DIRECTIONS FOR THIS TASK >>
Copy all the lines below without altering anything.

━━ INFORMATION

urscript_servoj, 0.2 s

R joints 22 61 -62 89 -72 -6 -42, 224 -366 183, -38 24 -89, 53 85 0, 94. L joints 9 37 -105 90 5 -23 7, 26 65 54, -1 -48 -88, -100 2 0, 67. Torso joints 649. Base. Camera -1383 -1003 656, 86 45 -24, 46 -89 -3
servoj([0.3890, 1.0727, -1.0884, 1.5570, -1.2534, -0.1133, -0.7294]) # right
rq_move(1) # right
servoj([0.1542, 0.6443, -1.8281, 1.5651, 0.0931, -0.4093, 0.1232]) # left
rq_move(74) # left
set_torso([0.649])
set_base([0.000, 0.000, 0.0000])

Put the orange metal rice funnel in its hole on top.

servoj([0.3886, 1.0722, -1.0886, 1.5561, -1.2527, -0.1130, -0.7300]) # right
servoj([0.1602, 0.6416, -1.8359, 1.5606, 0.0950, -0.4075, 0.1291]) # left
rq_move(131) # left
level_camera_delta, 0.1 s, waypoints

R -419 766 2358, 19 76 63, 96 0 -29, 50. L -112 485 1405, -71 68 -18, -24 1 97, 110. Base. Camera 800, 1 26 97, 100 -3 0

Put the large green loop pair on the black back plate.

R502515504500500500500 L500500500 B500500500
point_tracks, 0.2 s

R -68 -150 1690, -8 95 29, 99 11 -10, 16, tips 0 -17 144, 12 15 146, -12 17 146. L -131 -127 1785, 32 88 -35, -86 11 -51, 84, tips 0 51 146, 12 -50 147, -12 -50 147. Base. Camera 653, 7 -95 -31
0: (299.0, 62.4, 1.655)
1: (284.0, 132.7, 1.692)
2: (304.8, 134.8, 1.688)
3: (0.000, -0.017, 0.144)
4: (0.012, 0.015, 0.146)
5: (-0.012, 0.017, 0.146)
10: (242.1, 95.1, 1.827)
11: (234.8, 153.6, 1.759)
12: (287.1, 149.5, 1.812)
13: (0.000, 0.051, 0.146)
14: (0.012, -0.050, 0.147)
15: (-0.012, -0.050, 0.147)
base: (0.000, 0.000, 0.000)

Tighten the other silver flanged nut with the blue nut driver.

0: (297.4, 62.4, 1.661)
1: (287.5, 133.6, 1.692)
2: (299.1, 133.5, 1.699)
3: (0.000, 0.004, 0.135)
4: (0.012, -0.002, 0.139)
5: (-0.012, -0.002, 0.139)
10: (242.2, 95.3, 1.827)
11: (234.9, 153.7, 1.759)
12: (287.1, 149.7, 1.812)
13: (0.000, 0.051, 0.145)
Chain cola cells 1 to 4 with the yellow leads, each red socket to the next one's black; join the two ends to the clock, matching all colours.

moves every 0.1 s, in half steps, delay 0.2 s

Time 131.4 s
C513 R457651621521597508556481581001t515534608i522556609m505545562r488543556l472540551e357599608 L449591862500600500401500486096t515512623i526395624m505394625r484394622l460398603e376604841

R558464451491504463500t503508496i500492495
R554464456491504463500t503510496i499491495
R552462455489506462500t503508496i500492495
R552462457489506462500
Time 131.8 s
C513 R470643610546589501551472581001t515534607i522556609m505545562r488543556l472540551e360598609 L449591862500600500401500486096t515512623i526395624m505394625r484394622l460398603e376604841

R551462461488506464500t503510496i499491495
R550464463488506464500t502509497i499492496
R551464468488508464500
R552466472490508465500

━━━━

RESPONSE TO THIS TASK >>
urscript_servoj, 0.2 s

R joints 22 61 -62 89 -72 -6 -42, 224 -366 183, -38 24 -89, 53 85 0, 94. L joints 9 37 -105 90 5 -23 7, 26 65 54, -1 -48 -88, -100 2 0, 67. Torso joints 649. Base. Camera -1383 -1003 656, 86 45 -24, 46 -89 -3
servoj([0.3890, 1.0727, -1.0884, 1.5570, -1.2534, -0.1133, -0.7294]) # right
rq_move(1) # right
servoj([0.1542, 0.6443, -1.8281, 1.5651, 0.0931, -0.4093, 0.1232]) # left
rq_move(74) # left
set_torso([0.649])
set_base([0.000, 0.000, 0.0000])

Put the orange metal rice funnel in its hole on top.

servoj([0.3886, 1.0722, -1.0886, 1.5561, -1.2527, -0.1130, -0.7300]) # right
servoj([0.1602, 0.6416, -1.8359, 1.5606, 0.0950, -0.4075, 0.1291]) # left
rq_move(131) # left
level_camera_delta, 0.1 s, waypoints

R -419 766 2358, 19 76 63, 96 0 -29, 50. L -112 485 1405, -71 68 -18, -24 1 97, 110. Base. Camera 800, 1 26 97, 100 -3 0

Put the large green loop pair on the black back plate.

R502515504500500500500 L500500500 B500500500
point_tracks, 0.2 s

R -68 -150 1690, -8 95 29, 99 11 -10, 16, tips 0 -17 144, 12 15 146, -12 17 146. L -131 -127 1785, 32 88 -35, -86 11 -51, 84, tips 0 51 146, 12 -50 147, -12 -50 147. Base. Camera 653, 7 -95 -31
0: (299.0, 62.4, 1.655)
1: (284.0, 132.7, 1.692)
2: (304.8, 134.8, 1.688)
3: (0.000, -0.017, 0.144)
4: (0.012, 0.015, 0.146)
5: (-0.012, 0.017, 0.146)
10: (242.1, 95.1, 1.827)
11: (234.8, 153.6, 1.759)
12: (287.1, 149.5, 1.812)
13: (0.000, 0.051, 0.146)
14: (0.012, -0.050, 0.147)
15: (-0.012, -0.050, 0.147)
base: (0.000, 0.000, 0.000)

Tighten the other silver flanged nut with the blue nut driver.

0: (297.4, 62.4, 1.661)
1: (287.5, 133.6, 1.692)
2: (299.1, 133.5, 1.699)
3: (0.000, 0.004, 0.135)
4: (0.012, -0.002, 0.139)
5: (-0.012, -0.002, 0.139)
10: (242.2, 95.3, 1.827)
11: (234.9, 153.7, 1.759)
12: (287.1, 149.7, 1.812)
13: (0.000, 0.051, 0.145)
Chain cola cells 1 to 4 with the yellow leads, each red socket to the next one's black; join the two ends to the clock, matching all colours.

moves every 0.1 s, in half steps, delay 0.2 s

Time 131.4 s
C513 R457651621521597508556481581001t515534608i522556609m505545562r488543556l472540551e357599608 L449591862500600500401500486096t515512623i526395624m505394625r484394622l460398603e376604841

R558464451491504463500t503508496i500492495
R554464456491504463500t503510496i499491495
R552462455489506462500t503508496i500492495
R552462457489506462500
Time 131.8 s
C513 R470643610546589501551472581001t515534607i522556609m505545562r488543556l472540551e360598609 L449591862500600500401500486096t515512623i526395624m505394625r484394622l460398603e376604841

R551462461488506464500t503510496i499491495
R550464463488506464500t502509497i499492496
R551464468488508464500
R552466472490508465500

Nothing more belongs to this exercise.